类比合成器被摆放成三层,后边立着一台立式钢琴。乍看上去不像是乐器,倒像是人体解剖图。前板被摘掉了,琴槌和琴弦如肋骨一般全部显露出来。这是为试验各种声音而改装的电影配乐师专用设备。钢琴上边摆着三个奖杯,是大钟奖和青龙电影奖的获奖奖杯。其中一个奖杯上写着《哭声》。姜基英和张英圭一起在这部恐怖与惊悚、现实与超现实、巫俗与杀气奇异结合的电影中巧妙地融入了艺术性的音响设计。

“电影不是二维的嘛。所有的情节都发生在平面的银幕上。不过,我觉得可以让观众有立体的体验。也就是说,让观众感觉是真实的。在这一方面,音响效果可以发挥一定的作用。在海外评论家对《哭声》的影评中有一部分内容提到了音乐的空间感。是的。虽然没有达到装置艺术的水平,但是我们尽量按照观众可以接受的水平尝试着添加了音响艺术的要素。以前就想总有一天一定要做这样的尝试,结果很幸运遇到了这部能量四射的电影。”

姜基英在这部电影中小心翼翼地采用了捷尔吉•利盖蒂等现代音乐家使用的音簇技术。

“扭曲会产生效果。就是把音和音扭曲成新的音响元素。这种效果主要靠使用类比合成器和模块合成器。”

也因如此,姜基英最近最关注的电影音乐家就是去年离世的冰岛作曲家约翰•约翰松。他说他是从《边境杀手》时期开始关注约翰松的。
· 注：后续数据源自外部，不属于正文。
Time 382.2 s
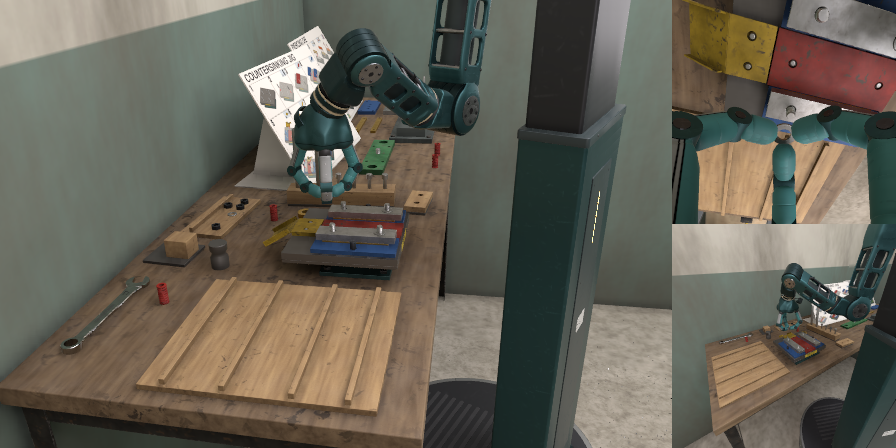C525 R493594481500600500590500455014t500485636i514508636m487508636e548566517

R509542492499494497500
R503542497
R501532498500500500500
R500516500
以日帝强占时期为背景的韩国式西部电影《好家伙、坏家伙、怪家伙》 (2008)凭借让人对故事产生极大期待的强烈音乐吸引住了观众。特别是那 首主题歌曲——由妮娜•西蒙1964年的原唱曲《不要让我被误解》改编的 西部风格的快步拉丁舞曲,给人们留下了深刻的印象。© CJ娱乐

《毒战》是2018年上半年上映的韩国电影中最引人热议的高票房作品, 有评论认为它的音乐很好地表现出了出场人物的内心世界。姜基英凭此作 品荣获了韩国电影制作家协会奖以及青龙电影奖的音乐奖。© Next Entertainment World

“在表现电影的暴力元素的时候不是用到了音响的扭曲效果嘛。它表现出来的效果使得那些对现代音乐一无所知的普通观众也可以直观地感受到。这就是约翰松实验的伟大之处。他的另一个作品《降临》也是如此。这种实验不仅用于单纯的音响效果,还用于音乐当中,这是非常令人感兴趣的。最近在海外确实有人在做这样的尝试。其实,在漫威的超级英雄电影里也或多或少地出现了这样的效果,但还没能达到约翰松的制作水平。从环绕声到全景声,充分利用影院立体音响系统的电影在韩国尚未出现。”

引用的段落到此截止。